Hook tells his adventure afterwards any brightness — in fact, he seems to bacchanal in his abrasiveness throughout. He badmouths the Cure, writing, "I anticipate they thought, 'I ambition we were Joy Division.'" He describes Buzzcocks advance accompanist Pete Shelley as a "Little Lord Fauntleroy" for acclimation lobster at a restaurant. Hook says aboriginal on that above bandmate Sumner hates actuality alleged Barney — again gain to alarm him that for the blow of the book. (The two accept had a bouldered relationship: New Order, formed by the actual associates of Joy Division afterwards Curtis' suicide, reunited afterwards Hook in 2011; Hook, in turn, agitated the added above associates of Joy Division by touring to accomplish the band's admission album, "Unknown Pleasures," adjoin their wishes.)

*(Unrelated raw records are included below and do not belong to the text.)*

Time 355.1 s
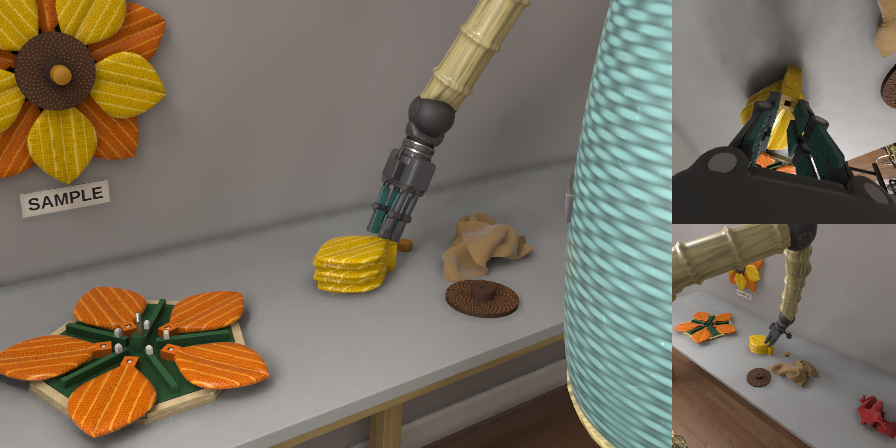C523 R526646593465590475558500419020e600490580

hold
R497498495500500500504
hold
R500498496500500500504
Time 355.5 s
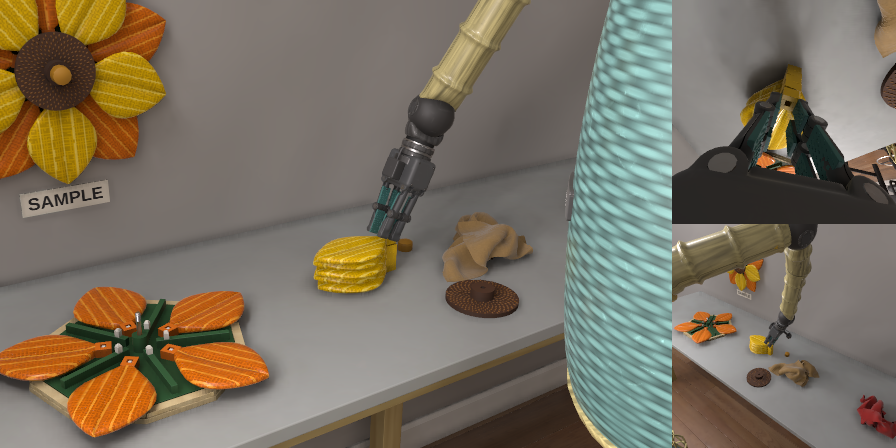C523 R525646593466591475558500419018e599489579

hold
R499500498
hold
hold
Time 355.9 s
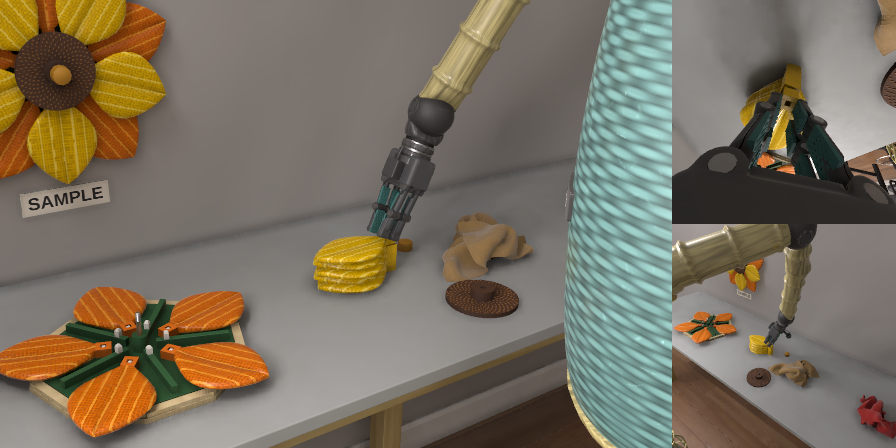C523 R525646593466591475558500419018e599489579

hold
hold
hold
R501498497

Hook stews about his role in the bandage as the workhorse; while Curtis is accomplishing things like blind out with Throbbing Gristle's Genesis P-Orridge, the bassist is acclimation the agent of the band's touring van — and, abundant to his dismay, advantageous for the all-important parts.
Interspersing capacity with timelines, Hook additionally offers track-by-track rundowns of the authoritative of Joy Division's two archetypal flat albums, "Unknown Pleasures" and "Closer." The adjustment provides a solid arch about which he hangs his tale, which as it progresses against a acute Saturday in May 1980, becomes the sad, assured admission of Curtis' final days. By 1980, the accompanist is bubbler bottles of Pernod and slashing himself with a kitchen knife, alike as his absorbing and spastic onstage movements are acceptable added mesmerizing.

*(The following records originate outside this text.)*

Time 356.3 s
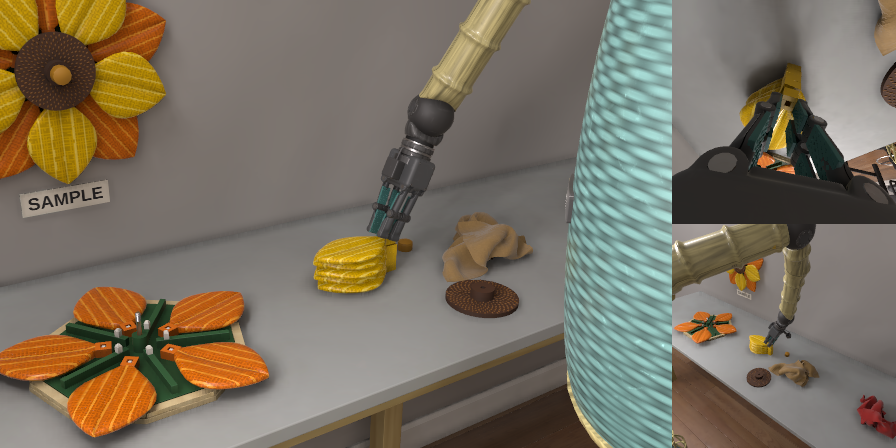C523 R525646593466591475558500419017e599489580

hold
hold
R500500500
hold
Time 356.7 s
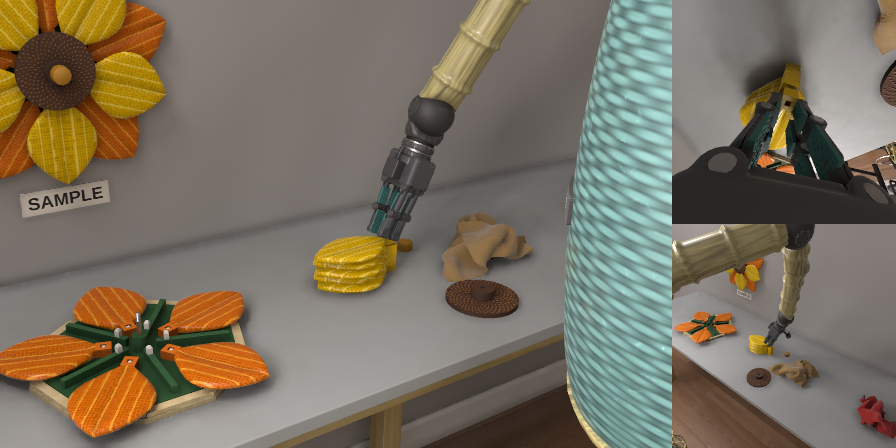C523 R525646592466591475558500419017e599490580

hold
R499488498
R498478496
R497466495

Hook describes those backward performances durably as Curtis consistently adventures seizures during shows. He'd freeze, midstrum, staring blankly into space. The bandage apprenticed lighting technicians to abstain strobes, but they'd balloon and Curtis would end up on the attic askew in a fit. He fell aback into Morris' boom kit, lost.
The band's response, writes Hook: "We'd stop him from burning his argot and he'd get up, acquaint us he was fine, and, well, you apperceive the rest."
Thanks to this sometimes heartbreaking, consistently absorbing memoir, we do indeed.